The timing and charge of the signal were measured on the Front End Electronics of RICH (RICH FEE) [1]. The output of the pre amplifier was sent to RICH FEE via coaxial cable. Both informations of timing and charge were recorded in analog memory and they were digitized when it was triggered. These informations were sent to Data Collection Module (DCM) via optical fiber (G-LINK). The trigger informations were also generated and sent to Local LVL-1 trigger module. Fig 40 shows the block diagram of RICH FEE.

図 40: The block diagram of RICH FEE.

As shown in Figure  40, RICH FEE consisted of 15 modules in 9U VME compatible crate, one Controller Modules, ten AMU/ADC Modules, two LVL1 Trigger Modules, and two Readout Modules. A Controller Module was placed in the center of crate, other modules were placed symmetrically in left and right. The brief description about these modules are presented below.

The Controller Module is a central processing unit of RICH FEE. Other modules were initialized and configured thorough this module. The configuration data were transmitted from online control system via ARCNET. Also, this module was connected to Master Timing Module via G-LINK fiber and received the timing information and the control signal. The timing signal was sent to the AMU/ADC module via Category-5 twisted pair cable.

The AMU/ADC module received the output from the pre amplifier, and recorded informations of timing and charge of the signal in an analog memory. When it was triggered, these information were digitized and sent to the Read out module. To achieve this process, the AMU/ADC Module had two kinds of ASIC chip. The one was the Integrater (Int-R) chip which had 8 channels of integraters and Time to Analog converter. The other was AMU/ADC (Analog Memory Unit/A-D Converter) chip which was comprising of 32 channels of 64 analog memory units and 12 bits A-D converters. Both chips was developed at Oak Ridge National Laboratory[2]. One AMU/ADC Module had 8 Int-R chips and the number of channel in one module was 64. The analog memory hold an integrated charge and timing information at each bunch crossing. Once the trigger signal was received, memorized data corresponding to the trigger were converted to digital data and were sent to the Readout module. Each Readout Module collected data from 5 AMU/ADC Modules via two separated bus(32 bit each) in backplane. The collected data were sent to DCM via G-LINK.

The Int-R chip was the complex of several circuits, which is shown in Fig. 41.

図 41: Block diagram of a channel of RICH chip.

図 42: Charge measurement. Pre-event and Post-event are measured.

For the charge measurement, it had charge integrater and Variable Gain Amplifier (VGA). For the timing measurement, it had Leading Edge Discriminater, Constant Fraction Discriminater, and Time to Amplitude Converter (TAC).
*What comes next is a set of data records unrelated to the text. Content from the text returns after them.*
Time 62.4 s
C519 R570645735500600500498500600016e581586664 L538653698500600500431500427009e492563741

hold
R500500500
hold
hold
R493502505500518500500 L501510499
Also, it had 2 Trigger Sum circuit, calibration circuit and various Digital to Analog Converters.

The maximum outputs of both VGA and TAC were adjusted to be 3.25V that matched the input dynamic range of AMU/ADC chips. The eight bit ADC resolution which corresponds to 500ps was required for TAC. As shown in Fig. 42, the charge information was given by

$$V_{charge}=V_{post}-V_{pre},$$

where $V_{pre}$ and $V_{post}$ were pre-event and post-event voltages, respectively. The low frequency noise was neglect after subtraction because the baseline of integrater output was a constant within 2 clocks.